En Au-yo, una joven recorre su devenir como niña, púber, mujer, y descubre que en cada etapa ha debido mutar a «mujer/perra», «mujer/loba», para poder lanzar sus aullidos de reclamo. ¿Cómo se cuenta Au-yo? El espacio se llena discretamente de objetos que se aglutinan en torno a lo holístico. No es un altar, pero parece. El vestuario es light, neohippie, vintage, acuariano... Y estas lecturas me aventuran a otra sospecha: la protagonista ha elaborado un hecho escénico para satisfacer a todo el mundo, y para ello se ha valido de una defensa de lo «femenino» que a veces se vuelve un manifiesto «antimasculino», lo que es más efectista aún. Una heroína mezclada a manera de cóctel preparado con Janis Joplin, Jane Fonda, Lupita D’Alessio, Paquita la del Barrio y decorada con sombrillita ‘yokoonesca’. ¿Hay falta de honestidad? No. ¿Falta de tema? Tampoco.

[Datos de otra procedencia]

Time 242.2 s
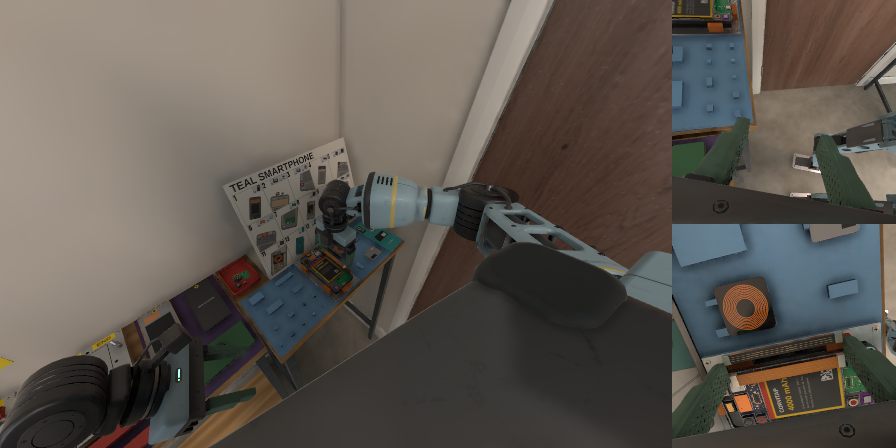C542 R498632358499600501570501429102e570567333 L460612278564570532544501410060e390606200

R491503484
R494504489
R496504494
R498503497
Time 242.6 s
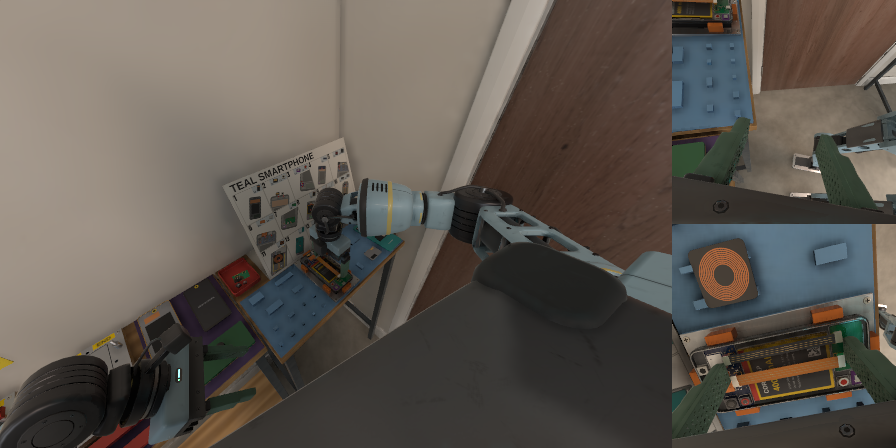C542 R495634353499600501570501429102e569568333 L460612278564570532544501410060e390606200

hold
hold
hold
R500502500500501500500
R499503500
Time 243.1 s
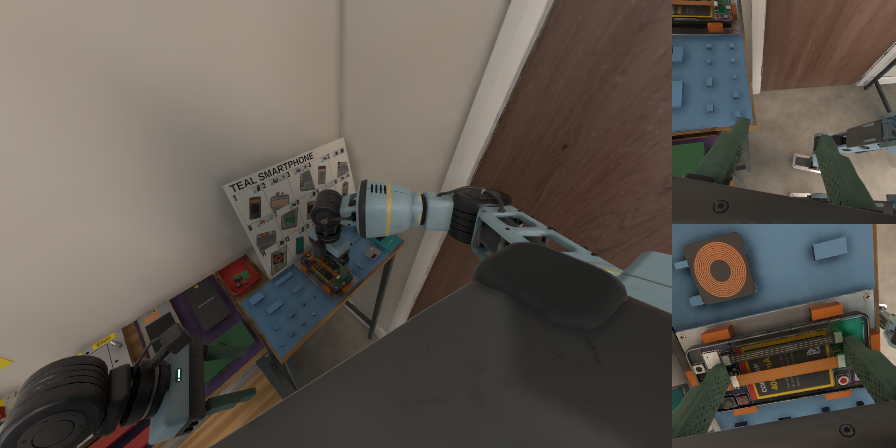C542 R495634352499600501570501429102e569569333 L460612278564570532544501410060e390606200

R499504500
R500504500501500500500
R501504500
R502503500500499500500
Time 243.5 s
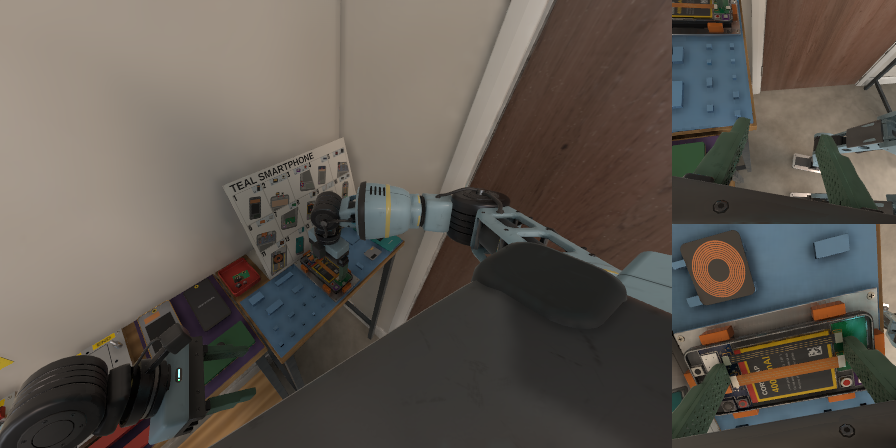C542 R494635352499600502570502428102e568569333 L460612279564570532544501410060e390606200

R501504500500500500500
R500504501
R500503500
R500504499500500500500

Todo ello viene bien, lo que no aparece es el lenguaje. Aunque se ha elegido al teatro, el teatro no ha elegido el montaje.
No acostumbro sugerir cómo hacer las cosas, pero aquí habría experiencias asombrosamente teatrales si se arriesgara más: si se sacrificara la euforia por la incertidumbre, si se transgrediera desde la palabra, la imagen, los silencios, los acompañamientos, en suma, desde las poéticas. El grito es solo un rótulo del dolor. No es el dolor.
Simone de Beauvoir dijo, desde su emblemático feminismo: «Una no nace mujer, una se convierte en una». Las dos obras que comento tienen como dínamo a dos valiosísimas exponentes de la joven escena guayaquileña. Tan inteligentes y sensibles como para continuar la exploración en teorías, técnicas, experiencias, experticias, con temor a equivocarse, pues los ríos siempre serán correntosos y habrá que mojarse las sayas para mirar desde otras orillas, esas en que una mujer grita porque es libre, no oprimida.